Our tutors support aspiring medical students navigating the right balance between academic study and clinical experience, humanities students seeking programs with opportunities to undertake cutting-edge research, and STEM students balancing theory with real-world problem-solving.
New Models in Higher Education
It is worth spotlighting two former polytechnics that are pursuing increasingly bespoke approaches to education.

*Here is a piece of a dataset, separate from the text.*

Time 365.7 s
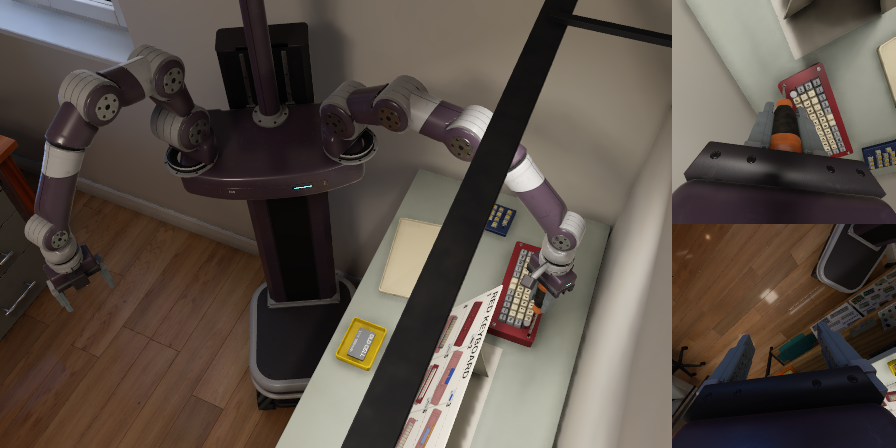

Birmingham City University (BCU) appreciates that many students have commitments beyond the written responsibilities of a degree. Their Curzon Building, for example, houses lecture halls, a library, a careers centre, group work areas, individual study rooms, cafés, a shop, and myriad social spaces under one roof. Traipsing back and forth across a large city is not harmonious with the demands of a 21st-century schedule, and so the university allows students to build personal timetables that work for them. This includes lectures being scheduled so that students do not need to be present for more than three days a week; lectures being repeated on different days of the same week, thus giving students the choice of which to attend; and all lectures being recorded for future reference. BCU understands that the contemporary employment landscape is decentralised, flexible, and increasingly virtual. Their courses, therefore, mimic such work patterns: exams are replaced entirely with coursework, learning resources are available both in person and online, and students can self-certify absence without bureaucratic constraint.

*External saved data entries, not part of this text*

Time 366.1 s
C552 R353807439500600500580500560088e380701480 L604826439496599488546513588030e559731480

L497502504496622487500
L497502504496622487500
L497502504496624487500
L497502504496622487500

In the 2024–25 admissions cycle, Think Tutors was similarly impressed by Oxford Brookes University. In the past, former polytechnics sharing a city with Russell Group institutions would often feel a tangible sense of inferiority, but today they can play this relationship to their advantage, through both cooperation and differentiation. In terms of the former, Oxford University hosts a yearly international law firm fair, while Oxford Brookes University hosts a regional law firm fair, but students of either institution are now able to attend both. In terms of the latter, course content at Oxford University is often sprung upon unsuspecting students, but Oxford Brookes University makes a concerted effort to share course materials with students in advance of lectures. Furthermore, lecturers at Oxford Brookes helpfully proposed three-way communication channels between student, faculty staff, and Think Tutors for the duration of a student’s degree, meaning that Think Tutors can continue to offer relevant and well-informed academic and pastoral support for the full duration of a student’s academic journey, bridging the gaps between school life, university life, and working life thereafter.
A System Under Review
If UK universities wish to maintain credibility in this new landscape, they must meet the expectations of their most discerning applicants by embracing transparency and delivering clear, measurable outcomes. This shift demands a collective response. Families must feel empowered to ask difficult questions, and universities must listen. At Think Tutors, we continue to advocate for high standards and student-centred outcomes, helping each learner define success on their own terms.
Now more than ever, universities must offer concrete proof that their promises meet students’ future aspirations and justify their investment. The universities that rise to meet this demand will earn the trust of the next generation of students.